Major medical breakthroughs, and the public's increasing awareness of the benefits of healthy living, mean that people in general are living longer. Therefore, the percentage of people reaching retirement age - and living for perhaps another 20 to 30 years - is rapidly increasing.

ational Insurance contributions from today's workers are funding state pensions for today's pensioners. It is therefore inevitable that less and less people will be funding more and more people - an impossible situation. It would seem likely, therefore, that more cuts have to be made in the future.

There are many options available as regards pension planning and, to find the one relevant to your needs, please click on the headings below or contact us for a no obligation discussion.

PERSONAL PENSIONS

A Personal Pension Plan is a tax efficient savings scheme * designed specifically to enable you to save for your retirement. You may save regularly each month or year, and add single contributions whenever you wish. Alternatively, you may just pay one or more single contributions.

GROUP PERSONAL PENSIONS

A Group Personal Pension plan works similarly to the Personal Pension, but is administered by the employer. Contributions may be made by the employee, employer or both - within Her Majesty Revenue and Customs limits. Personal contributions are deducted - before tax - from the employee's salary, and paid to the pension provider by the employer.

Occupational Schemes

Around half the employed workforce in the UK are currently members of occupational pension schemes. A large number of scheme members are set to receive pensions based on their final salary at, or near to, their retirement age. These schemes (sometimes called 'Defined Benefit' schemes) tend to give a higher and wider range of benefits than other schemes. If you are a member of this type of scheme, you should be receiving documentation annually detailing what your latest expected pension will be at your normal retirement date.

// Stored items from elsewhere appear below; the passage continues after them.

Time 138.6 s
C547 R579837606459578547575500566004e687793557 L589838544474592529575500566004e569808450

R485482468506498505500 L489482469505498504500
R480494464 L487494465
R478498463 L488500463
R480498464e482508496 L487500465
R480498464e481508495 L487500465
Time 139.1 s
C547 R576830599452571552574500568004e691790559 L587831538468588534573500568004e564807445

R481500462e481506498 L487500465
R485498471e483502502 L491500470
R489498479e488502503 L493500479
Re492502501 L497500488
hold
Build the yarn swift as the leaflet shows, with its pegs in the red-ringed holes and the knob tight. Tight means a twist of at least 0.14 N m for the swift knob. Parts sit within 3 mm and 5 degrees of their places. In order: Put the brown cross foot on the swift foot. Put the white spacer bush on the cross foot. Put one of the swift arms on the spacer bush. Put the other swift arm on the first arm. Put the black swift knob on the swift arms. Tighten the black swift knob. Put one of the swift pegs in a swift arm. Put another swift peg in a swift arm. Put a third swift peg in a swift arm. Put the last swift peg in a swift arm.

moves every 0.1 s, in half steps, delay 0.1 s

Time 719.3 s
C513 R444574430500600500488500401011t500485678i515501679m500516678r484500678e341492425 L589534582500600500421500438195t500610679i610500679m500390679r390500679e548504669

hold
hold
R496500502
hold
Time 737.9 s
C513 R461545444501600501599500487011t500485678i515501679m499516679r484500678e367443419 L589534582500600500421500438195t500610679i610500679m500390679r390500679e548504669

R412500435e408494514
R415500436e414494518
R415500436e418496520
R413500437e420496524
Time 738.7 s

ADDITIONAL VOLUNTARY CONTRIBUTIONS

The purpose of an AVC is to secure extra pension. Cash can not normally be taken direct from an AVC. However, there may be special circumstances when AVC benefits can be commuted for cash. Please contact us for further details. AVC's are subject to a maximum funding limit of annual allowance £245,000 (2009/2010). Members of occupational schemes can purchase extra benefits if they consider that their pension is not going to provide them with enough income during their retirement. All occupational schemes are required to offer these type of arrangements (since 6th April 1988).

Free Standing AVCs

These have been available since 1987. They are separate from the employer's scheme, and often allow greater flexibility and control over pension arrangements, although there may be higher charges because there is no employer subsidy of costs, which is usually a feature of an in house AVC. FSAVCs generally offer more choice over investment and product providers.

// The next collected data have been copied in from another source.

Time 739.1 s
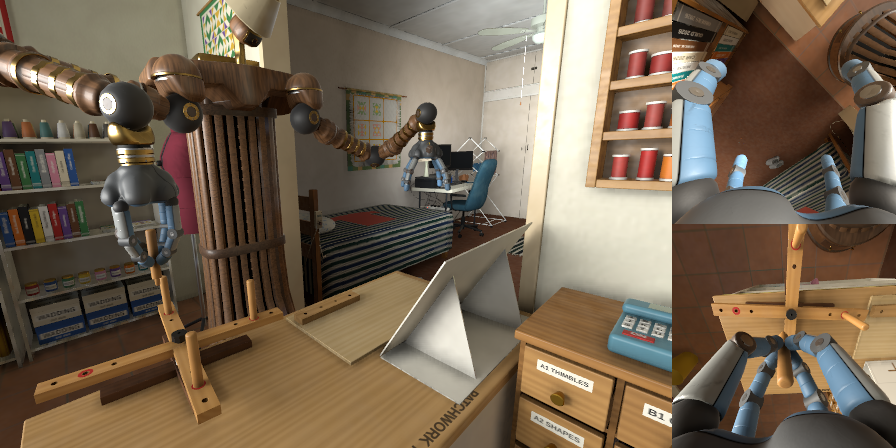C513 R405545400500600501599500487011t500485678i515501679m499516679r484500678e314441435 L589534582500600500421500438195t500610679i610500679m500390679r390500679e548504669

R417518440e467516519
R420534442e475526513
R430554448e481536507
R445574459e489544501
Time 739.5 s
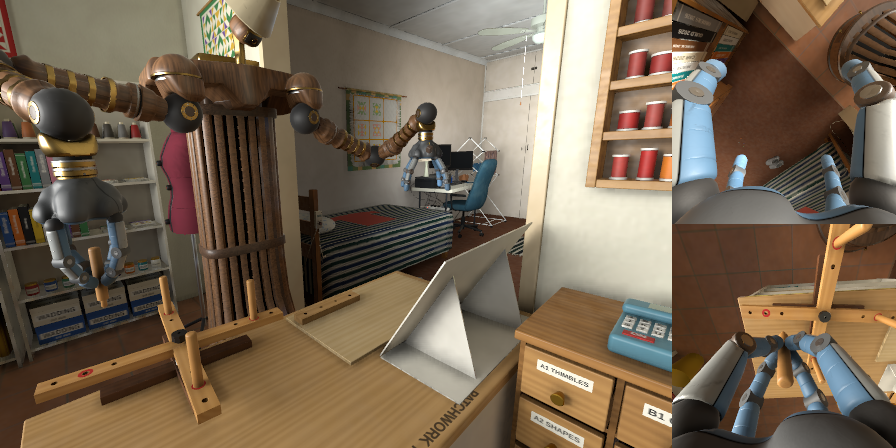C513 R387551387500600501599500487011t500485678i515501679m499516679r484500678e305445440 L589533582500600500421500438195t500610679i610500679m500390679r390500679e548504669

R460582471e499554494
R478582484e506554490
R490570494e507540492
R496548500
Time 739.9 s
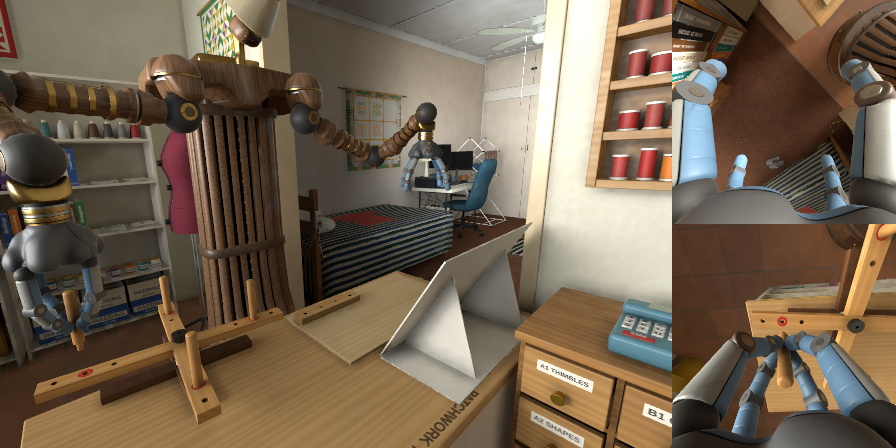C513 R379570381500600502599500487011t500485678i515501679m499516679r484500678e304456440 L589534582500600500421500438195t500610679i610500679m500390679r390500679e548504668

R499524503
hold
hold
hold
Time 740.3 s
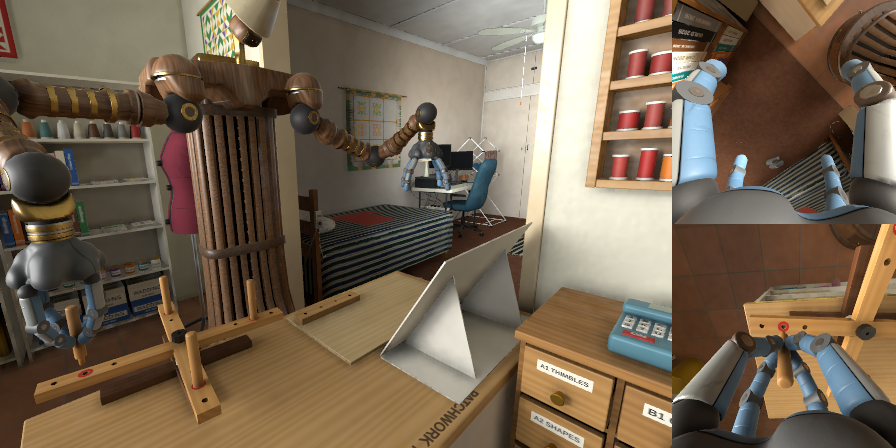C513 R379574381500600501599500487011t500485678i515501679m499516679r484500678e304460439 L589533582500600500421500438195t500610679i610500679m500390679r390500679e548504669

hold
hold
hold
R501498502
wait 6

Options at Retirement: Phased/Unsecured Pension/ Annuities
The options available to you on retirement have grown significantly over the past few years. It was not long ago that there was virtually no choice, other than deciding whether to purchase an annuity or take a proportion of your pension as tax free cash or not. You may now, in certain circumstances, elect not to receive part of your pension and/or tax free cash. There are a number of reasons why you may wish to do this, a few of which are noted below :-
· You are in poor health
· You do not need the pension currently
· You do not require the benefits the scheme are imposing on you
· You require more flexibility
It is virtually impossible to detail all of the advantages of phased retirement and unsecured pension schemes, as everybody's circumstances differ. Both of these schemes can be very useful indeed, and should in many cases be considered prior to retirement. Please contact us to discuss your individual requirements.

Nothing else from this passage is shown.